In a significant strategic shift, Soleno Therapeutics has formally withdrawn its marketing authorization application for VIOKAT in Europe, according to a securities filing submitted on Tuesday. This decision comes just one day after the company announced it had entered into a definitive agreement to be acquired by Neurocrine Biosciences in a transaction valued at approximately $2.9 billion.
Acquisition Details and Strategic Rationale
Neurocrine Biosciences has agreed to acquire Soleno for $53 per share in cash, representing a substantial premium of 34% over Soleno's closing price on April 2 and 51% above its average trading price over the preceding month. The acquisition, which both companies anticipate closing within approximately 90 days subject to customary conditions including shareholder approval and antitrust clearance, will be financed through Neurocrine's existing cash reserves and a modest amount of prepayable debt. The agreement includes a termination clause if the transaction is not completed by October 5.
The withdrawal of the European application halts a regulatory review process that Soleno had previously projected could conclude by mid-2026. In its filing, Soleno cited "business and strategic considerations" for the decision, leaving open the possibility of a future resubmission while cautioning that such a move is not guaranteed. This represents a notable reversal from the company's position in February, when CEO Anish Bhatnagar informed investors of plans to pursue international approvals, beginning with the European Union.
Focus on Vykat XR and U.S. Market
At the center of this transaction is Vykat XR (known as VIOKAT in Europe), Soleno's first and only marketed product. The drug received U.S. Food and Drug Administration approval in March 2025 as the first therapy specifically targeting hyperphagia—the persistent, insatiable hunger associated with Prader-Willi syndrome. This condition affects an estimated 10,000 diagnosed patients in the United States and can lead to dangerous obesity, diabetes, and related health complications.
Vykat XR generated $190.4 million in net sales during 2025, with $91.7 million of that total coming in the fourth quarter alone. Neurocrine CEO Kyle Gano has characterized the drug as "a potential blockbuster in the making," and the acquisition is seen as strengthening Neurocrine's rare-disease portfolio, which already includes Ingrezza and Crenessity.

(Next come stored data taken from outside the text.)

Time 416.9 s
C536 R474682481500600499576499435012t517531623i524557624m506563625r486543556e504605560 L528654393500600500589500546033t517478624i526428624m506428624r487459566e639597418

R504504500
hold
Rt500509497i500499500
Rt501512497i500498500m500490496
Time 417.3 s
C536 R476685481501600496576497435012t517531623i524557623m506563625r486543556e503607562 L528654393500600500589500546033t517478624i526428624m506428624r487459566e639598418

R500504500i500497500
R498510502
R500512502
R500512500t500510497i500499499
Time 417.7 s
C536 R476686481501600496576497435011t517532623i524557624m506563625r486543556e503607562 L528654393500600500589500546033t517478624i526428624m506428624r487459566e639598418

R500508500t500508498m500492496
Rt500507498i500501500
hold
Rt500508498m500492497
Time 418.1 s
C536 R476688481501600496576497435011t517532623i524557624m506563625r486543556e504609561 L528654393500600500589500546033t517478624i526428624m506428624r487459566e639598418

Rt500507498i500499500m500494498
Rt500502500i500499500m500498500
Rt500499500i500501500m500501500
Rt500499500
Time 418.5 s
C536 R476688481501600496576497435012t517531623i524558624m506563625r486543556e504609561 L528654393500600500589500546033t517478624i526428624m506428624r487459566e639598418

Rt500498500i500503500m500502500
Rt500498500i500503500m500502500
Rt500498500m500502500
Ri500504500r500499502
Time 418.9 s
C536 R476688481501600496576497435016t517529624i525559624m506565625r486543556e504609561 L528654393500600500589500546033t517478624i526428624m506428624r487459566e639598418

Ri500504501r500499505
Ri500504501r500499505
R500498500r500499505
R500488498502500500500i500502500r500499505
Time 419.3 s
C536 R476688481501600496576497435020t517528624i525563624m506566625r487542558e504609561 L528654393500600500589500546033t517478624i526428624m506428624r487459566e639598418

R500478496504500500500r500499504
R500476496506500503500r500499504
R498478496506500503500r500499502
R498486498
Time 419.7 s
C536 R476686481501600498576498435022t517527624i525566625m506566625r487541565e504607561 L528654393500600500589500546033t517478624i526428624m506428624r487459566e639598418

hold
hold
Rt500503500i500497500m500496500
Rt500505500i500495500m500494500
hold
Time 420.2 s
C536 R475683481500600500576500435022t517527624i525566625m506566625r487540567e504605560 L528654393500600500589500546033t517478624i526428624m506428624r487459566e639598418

Market Reaction and Analyst Commentary
Soleno's shares surged nearly 33% following the announcement of the acquisition deal. Analyst commentary has been broadly positive, with RBC's Brian Abrahams describing the transaction as "a third leg to the story" for Neurocrine. Cantor Fitzgerald analyst Josh Schimmer has projected that annual sales for Vykat XR could exceed $1 billion by 2029, highlighting the drug's significant commercial potential.
Bhatnagar has expressed confidence in the strategic fit, calling Neurocrine "the right strategic partner" for expanding access to Vykat XR. However, the withdrawal of the European application narrows one immediate avenue for geographic expansion. Neurocrine has stated it currently has no plans for a European launch, instead focusing commercial efforts on the U.S. market.
European Regulatory Background
The European Medicines Agency had accepted Soleno's marketing authorization application for review in May of the previous year. The company had highlighted a potential patient population of approximately 9,500 individuals across the five largest EU countries and the prospect of up to a decade of market exclusivity for the rare-disease treatment upon regulatory approval. The now-halted review was anticipated to conclude around mid-2026.
The decision to withdraw the application eliminates what could have been a significant mid-2026 catalyst for the company. It also reflects a strategic prioritization by Neurocrine to concentrate resources on the established U.S. commercial opportunity rather than pursuing near-term regulatory efforts in Europe.
This development underscores the strategic recalibrations that often follow major pharmaceutical acquisitions, as acquiring companies reassess and integrate pipeline priorities. For Neurocrine, the immediate focus will be on completing the acquisition and maximizing the U.S. commercial potential of Vykat XR, while the European opportunity remains a longer-term strategic question.